Colorado Springs artist Kai Gaynor’s immersive, monthlong exhibit, “Transcendent Femme,” opens Friday.

Visitors will move into the Hall of Reflection, a small hallway covered in mirrors and introspective questions. Life and death altars will offer questions to spark reflection.

The “Soul in Shadows,” dedicated to our shadow selves, asks us to ponder the unsavory parts of us we keep hidden from ourselves or society. Gaynor’s large soul painting — how she envisions her soul — will decorate the space.

“A lot of people like to push that stuff down,” Gaynor said. “They’re the thoughts that have come from others, that say I’m not good enough. Who is nagging in my head? This room explains that process and is me showing through my paintings how I’ve dealt with the shadow side of myself.”

Visitors then spill into the sanctuary, a spacious room decorated with large papier-mâché trees to resemble a forest, an analogy for the soul. A stage will provide space for performances throughout October, and a lounge area with art supplies will be available.

Two more rooms off the sanctuary focus on intention and ritual and reverence.

“Transcendent Femme” will offer 20 workshops, classes and events throughout October.

Gaynor intends for the large-scale exhibit to be a deep dive into ourselves, and a chance for reflection and change.

“Transcendent femme means the evolution of self,” she said. “I’m transcending onto something else. I’m letting go of the before. In society, we’re going through a huge shift on the political spectrum, but when I talk to friends, even strangers, they’re also going through their own personal change. Something is happening.”

The exhibit opens with a free reception Friday and will stay open daily throughout the month. Community members also will offer 20 mostly free workshops and events in the space, focused on mind, body and spirit, including yoga, breathwork and herbal healing classes, a silent disco, healing circles, teen nights and queer nights. A few events are ticketed, such as the Blues Social Dance on Saturday.

Growing up with a nondenominational Christian backdrop, Gaynor couldn’t find divine female iconography in the culture around her.

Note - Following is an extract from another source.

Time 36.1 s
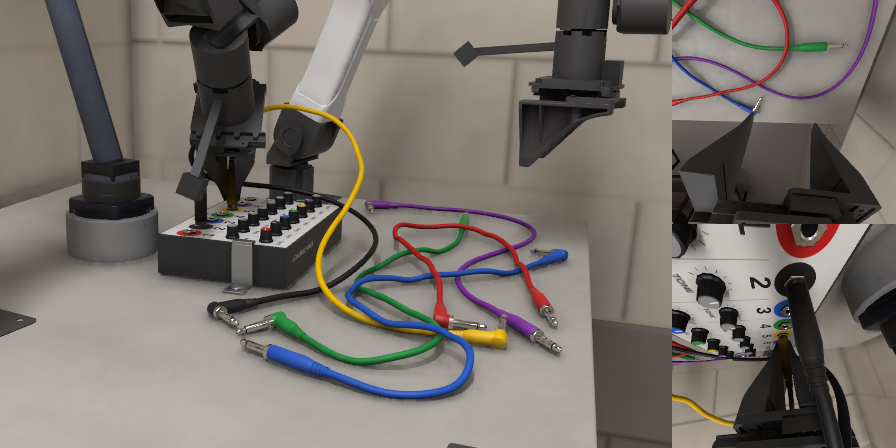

She saw her mother and grandmother and plenty of prominent male figures, but noticed a distinct lack of powerful feminine teachers and spiritual leaders.

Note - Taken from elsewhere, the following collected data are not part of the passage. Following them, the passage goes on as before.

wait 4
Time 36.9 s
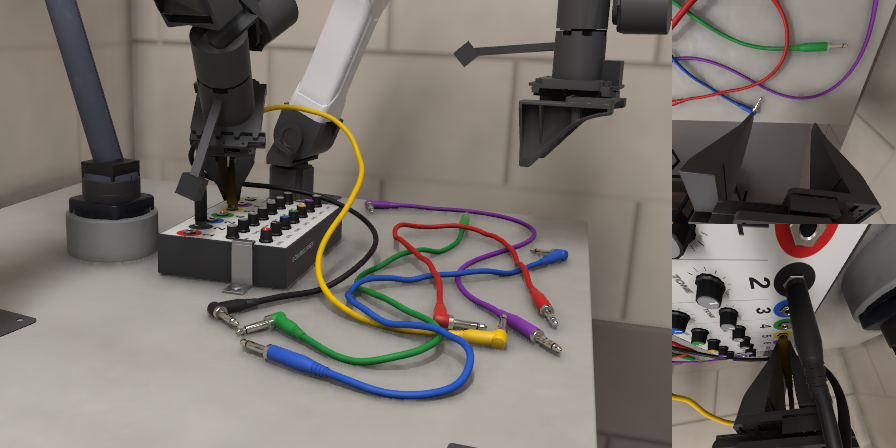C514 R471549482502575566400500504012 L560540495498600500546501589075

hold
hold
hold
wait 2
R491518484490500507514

“The power of seeing yourself in a larger deity is really important,” Gaynor said. “How I describe it is it’s what Barack Obama was for Black people, to recognize they can be in higher positions in life. I think the same thing for spirituality. When women or people of color get to see themselves recognized as iconography, it really does something to you. It makes me feel I’m the center of focus in my life.”

Artist Kai Gaynor’s “Transcendent Femme” exhibit opens with a free reception Friday at Meanwhile Block, near Weidner Field.

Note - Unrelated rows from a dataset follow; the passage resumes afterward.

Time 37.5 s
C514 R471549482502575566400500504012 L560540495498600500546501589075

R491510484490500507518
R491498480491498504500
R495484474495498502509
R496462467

Gaynor’s exhibit was inspired by what she calls an ancestral download: “A thought that has overtaken me and I believe came from my ancestors.”

The gist of that download? Find a way to represent the divine femme in a space. That download grew into a broader intention: the journey of self-exploration.

“The spirit is the path to the self,” Gaynor said. “Spirituality is my relationship to myself. When I was in high school, I went on a spiritual discovery to get further into the roots of my culture and figure out what matches me, what feels closest to me, instead of just what I’d been given.”

Instead of showing her paintings in a traditional gallery, she decided to create an immersive exhibit.

“White-walled galleries have their purpose, but they’re a little bit oppressive,” she said. “Art should be felt in many ways. It should be a sensorial experience. Of course I can represent the transcendent femme with paintings, but how else can we get the actual viewer involved in the experience of what that evolution feels like? Life is art itself and artists take inspiration from life.”